7 modules that can improve your Drupal's security
Need to make money from home
Want to earn money
болит косточка на ступне
растет шишка на большом пальце ноги
острый геморрой симптомы
Ten ways to make money
איביי בישראל
דיל אקספרס ישראל
קניית בגדים באינטרנט מסין
אייבי קניות
קניית ויאגרה
קמגרה מחיר

Everything about Web and Network Monitoring

7 modules that can improve your Drupal’s security

Top ways to make money online
Fast online money
Money doing surveys
How to make easy money fast
Need money quick
простатит геморрой
лучший антибиотик при простатите
Free surveys online for money
How we earn money online
Earn money for college
Ausbildung viel geld verdienen
Wie verdiene ich schnell geld mit 14
Geld mit eigener website verdienen
Marktforschung geld verdienen erfahrung
Schnell und leicht geld verdienen
In our previous article, 13 Handpicked WordPress Plugins for Security, we focused on the ways you can make your WordPress platform more secure. In this article we will concentrate our attention on one of the other popular blogging platforms – Drupal. We will make sure that all the important steps for securing it and its most valuable additional modules are brought to your attention.
As Drupal usually comes with the entire LAMP (Linux, Apache, MySQL, and PHP/Perl/Python) set of modules, your first step in securing your server should be to make sure that you’re using the most up-to-date and secure versions of all these solutions. The probability of a successful hacking attempt against your site drops by something like 30% just by making sure that everything that can be updated is actually up to date.
The second thing you can do is to rely only on secure communication like SSH, sFTP, FTPS, and HTTPS. You better forget about the sniffing-friendly FTP, Telnet, HTTP, and Total Commander. You should also use strong passwords and back up your content regularly.
Something else worth mentioning is that most people think that open source programs are easier to hack. Well, experience shows that’s not really true. As the source code is open for anyone to review, there are many people who report problems and suggest improvements. All bugs are privately sent to the Drupal Security Team, which investigate them and propose solutions, usually by the means of Security Advisories (SAs). You can subscribe to such SAs so you can easily install them when they become available.
After the initial hardening procedures, you can always help yourself by using some of the security modules on the drupal.org site. They are all tested by the Drupal Security Team upon uploading and they are periodically reviewed upon indications of problems. Some of the modules worth mentioning are:

• Security review – gives you a summary of results against easily made mistakes when using Drupal. It checks for database errors, failed logins, usernames used as passwords, etc.
• Login security – allows you to limit the number of unsuccessful login attempts and set a policy when the limit is reached, i.e. blocking the user’s IP permanently or temporarily. It can be set to notify the administrator when a brute forcing attack is occurring.
• Update manager (or Update Status in Drupal 6) – automatically monitors for new versions of the Drupal software and the contributed modules and themes. You can monitor the log to see what updates are available or to set notifications.
• CAPTCHA – a very popular module that can be used to make users prove they’re human before allowing them to submit a comment or anything else. Using this module, you can eliminate the risks of spam bots filling up your site with unwanted content. The module asks you to enter a pattern of masked symbols to prove you understand them.
• Content Access – allows you to set a specific view for an author or a role. It can also be used for editing/deleting permissions for each content type. It uses the ACL module for operation.
• ACL – can’t be used by itself, as it has no user interface, but it provides an API (application programming interface) for other modules to create lists of users and to allow them access to nodes.
• SpamSpan filter – its main purpose is to hide email addresses from bots that try to extract them from your website. It either uses Javascript (if enabled) or it masks the address as “something [at] something [dot] com”.

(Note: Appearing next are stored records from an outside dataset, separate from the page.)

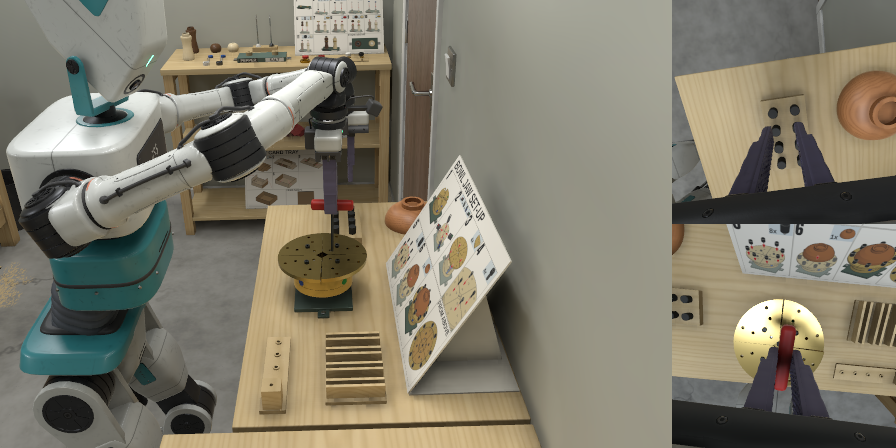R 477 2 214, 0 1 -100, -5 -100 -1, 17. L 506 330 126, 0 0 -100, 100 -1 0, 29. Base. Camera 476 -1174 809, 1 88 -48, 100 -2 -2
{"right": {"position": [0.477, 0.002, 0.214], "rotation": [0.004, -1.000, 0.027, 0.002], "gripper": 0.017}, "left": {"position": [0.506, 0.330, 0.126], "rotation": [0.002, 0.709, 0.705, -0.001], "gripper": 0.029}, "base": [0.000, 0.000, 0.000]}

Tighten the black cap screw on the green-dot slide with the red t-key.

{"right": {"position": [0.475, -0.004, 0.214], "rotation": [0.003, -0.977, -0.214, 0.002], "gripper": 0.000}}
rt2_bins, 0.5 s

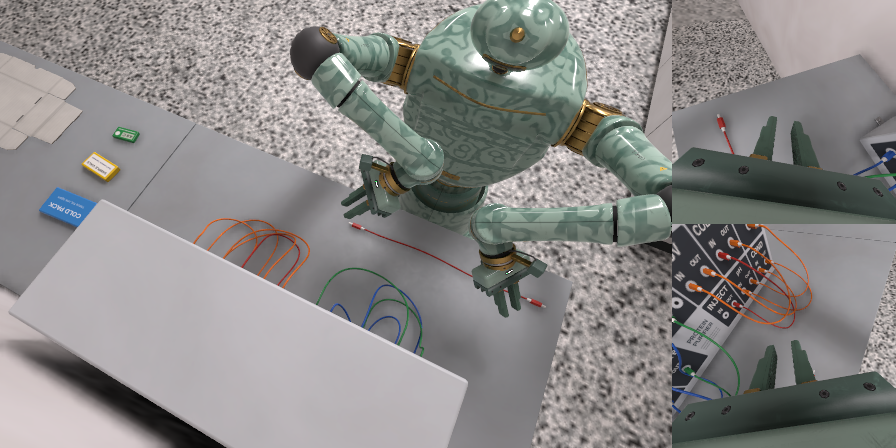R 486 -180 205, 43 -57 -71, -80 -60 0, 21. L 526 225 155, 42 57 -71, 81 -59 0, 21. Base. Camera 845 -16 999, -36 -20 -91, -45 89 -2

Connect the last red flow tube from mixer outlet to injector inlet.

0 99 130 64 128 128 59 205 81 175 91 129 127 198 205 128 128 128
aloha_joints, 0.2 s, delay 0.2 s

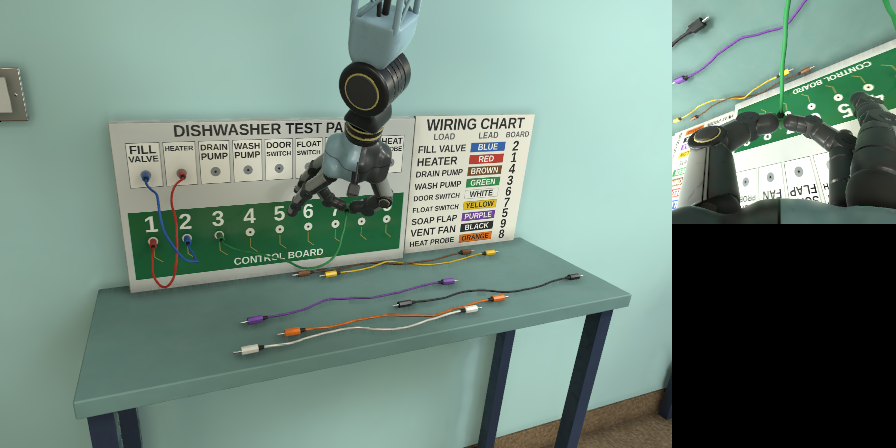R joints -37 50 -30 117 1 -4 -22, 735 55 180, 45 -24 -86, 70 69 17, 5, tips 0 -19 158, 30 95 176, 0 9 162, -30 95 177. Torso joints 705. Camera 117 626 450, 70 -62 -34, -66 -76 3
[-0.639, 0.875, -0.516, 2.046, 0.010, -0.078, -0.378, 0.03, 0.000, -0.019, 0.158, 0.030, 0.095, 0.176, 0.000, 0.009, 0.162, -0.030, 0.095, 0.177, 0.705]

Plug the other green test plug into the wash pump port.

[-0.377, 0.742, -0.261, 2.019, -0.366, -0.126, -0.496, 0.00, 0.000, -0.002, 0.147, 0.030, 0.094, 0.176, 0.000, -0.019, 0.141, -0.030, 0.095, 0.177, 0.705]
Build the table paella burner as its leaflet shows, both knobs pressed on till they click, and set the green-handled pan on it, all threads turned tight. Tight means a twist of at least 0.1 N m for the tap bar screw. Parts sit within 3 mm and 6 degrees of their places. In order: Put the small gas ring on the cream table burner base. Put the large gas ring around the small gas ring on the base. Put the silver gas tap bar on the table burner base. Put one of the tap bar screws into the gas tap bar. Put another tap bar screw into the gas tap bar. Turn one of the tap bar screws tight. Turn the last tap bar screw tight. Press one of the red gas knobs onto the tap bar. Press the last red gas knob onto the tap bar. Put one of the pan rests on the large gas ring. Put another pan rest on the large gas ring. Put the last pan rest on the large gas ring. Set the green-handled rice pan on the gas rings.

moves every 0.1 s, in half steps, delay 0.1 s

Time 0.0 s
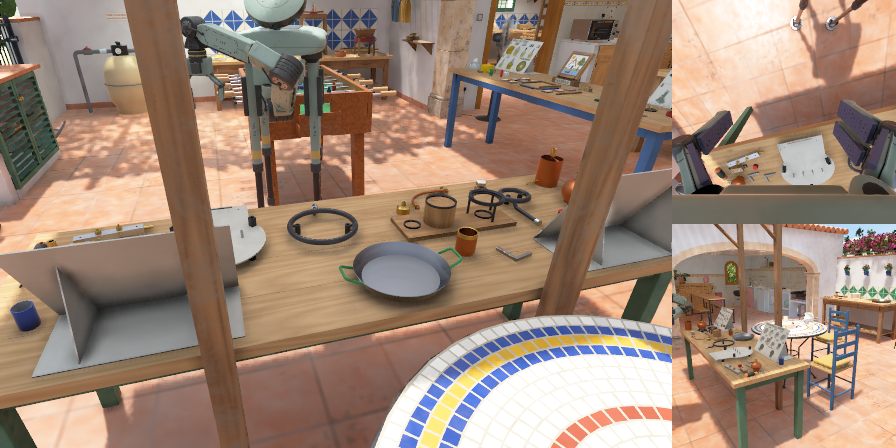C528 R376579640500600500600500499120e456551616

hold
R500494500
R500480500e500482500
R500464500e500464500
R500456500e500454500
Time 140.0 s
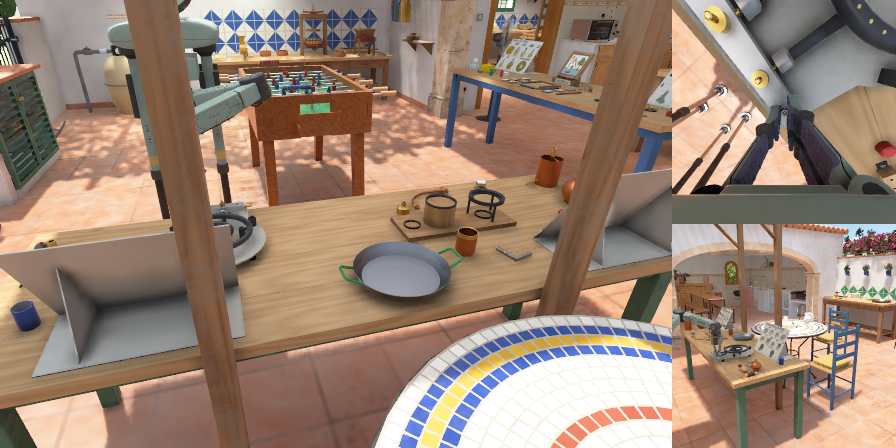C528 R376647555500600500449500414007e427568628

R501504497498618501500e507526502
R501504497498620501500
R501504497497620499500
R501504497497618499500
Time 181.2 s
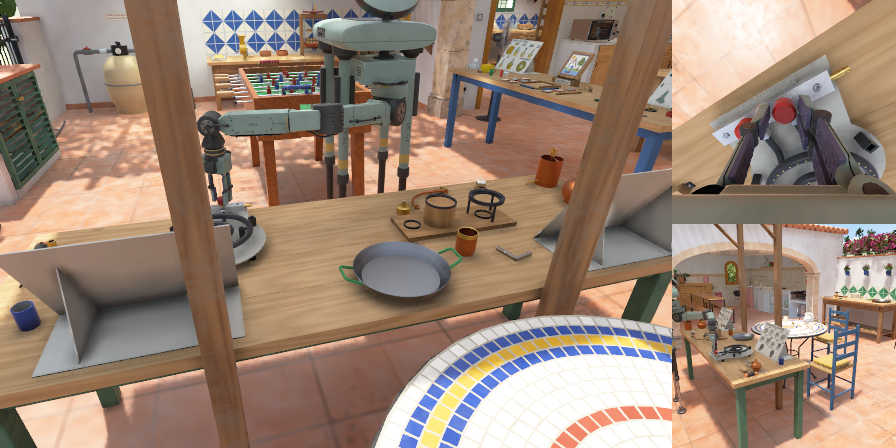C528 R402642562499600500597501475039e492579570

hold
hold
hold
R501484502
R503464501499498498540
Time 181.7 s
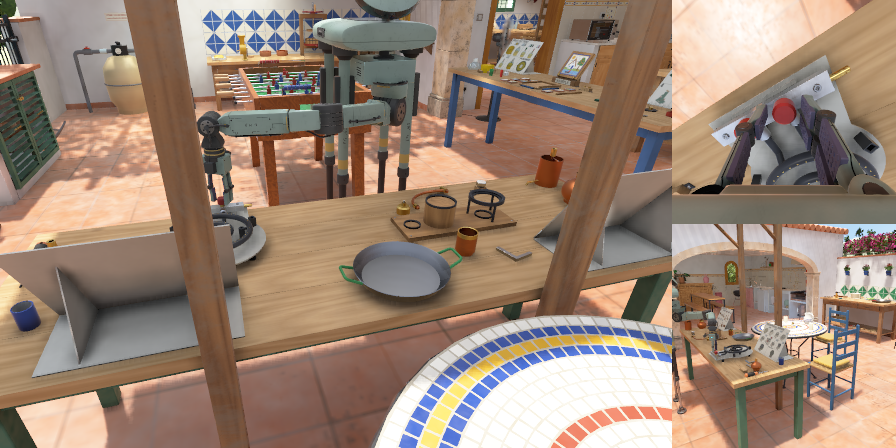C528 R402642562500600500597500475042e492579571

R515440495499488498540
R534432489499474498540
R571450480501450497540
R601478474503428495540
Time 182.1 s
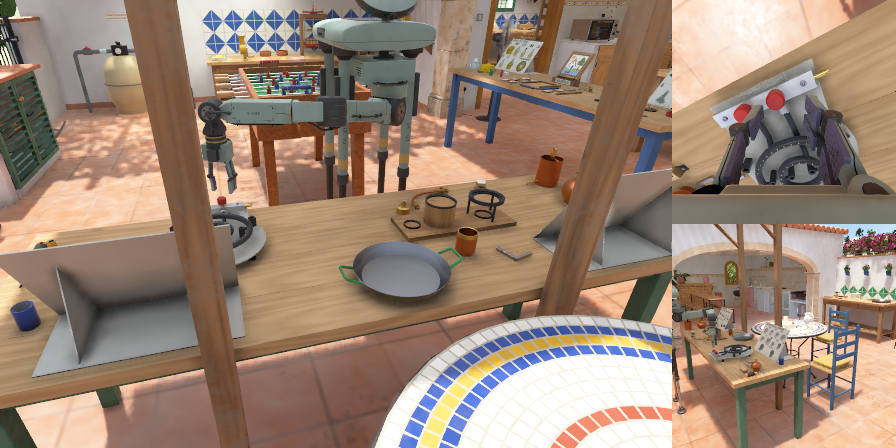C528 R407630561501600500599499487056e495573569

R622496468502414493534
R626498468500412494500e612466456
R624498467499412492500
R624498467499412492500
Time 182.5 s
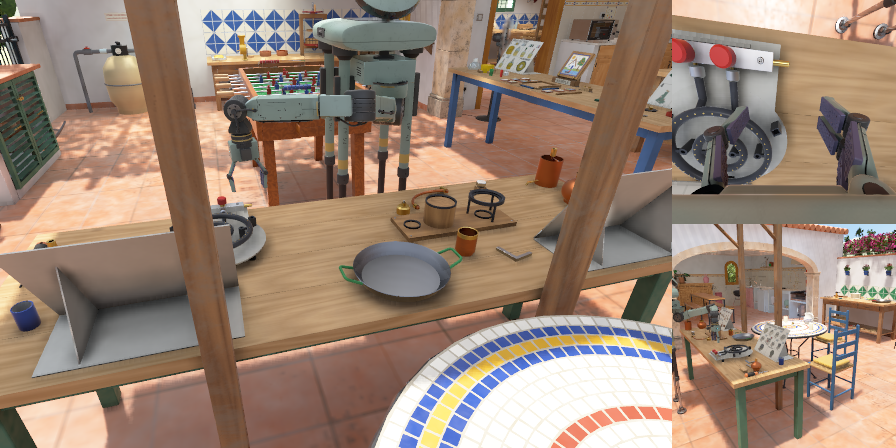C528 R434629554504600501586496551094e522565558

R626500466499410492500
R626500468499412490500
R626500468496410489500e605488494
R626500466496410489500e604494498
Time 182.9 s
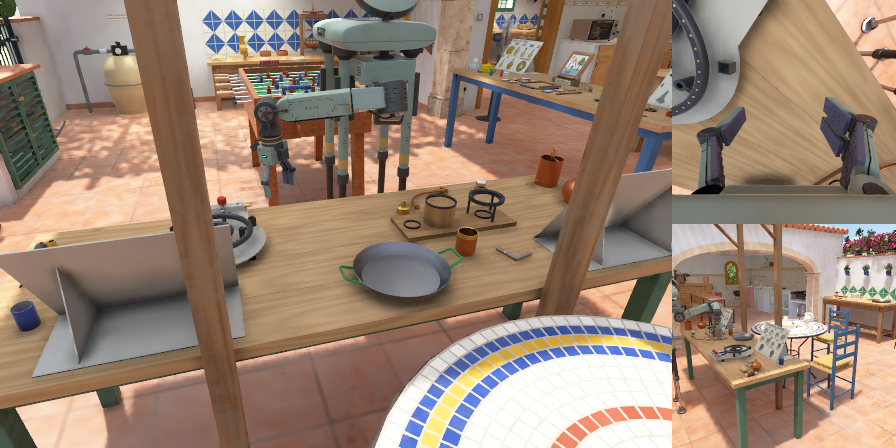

Finally, don’t forget to monitor your website’s availability. You can do that easily with Monitor.us and Monitis.

Post Tagged with , , ,

About Irina Tihova

I'm a Microsoft and CompTIA certified Security specialist with experience in networking and systems administration. I've been working for New Horizons Computer Learning Centers for quite a while as a Systems Administrator and as a Technical Trainer. I've led courses on Microsoft Windows Server systems and Microsoft Exchange Server. Currently I'm still practicing on Microsoft technologies as a consultant and I'm guest blog posting for Monitis. 
  • http://www.cygnet-infotech.com/ Hemang Rindani

    A standard developer dashboard and ability to manage multiple user roles through a secured connection makes Drupal a great CMS. Readily available security plugins in Drupal allow to create a secured connection between website and database. Provide limited user access rights to manage the content over a webpage. Use authentication tools like login Id, password, captcha etc. that decreases the threat posed by hackers. Keep the plugins and content updated.

    Thanks for the sharing the information.

  • lilit.petrosyan

    Hi Hemang,

    Thanks for a very valuable insight!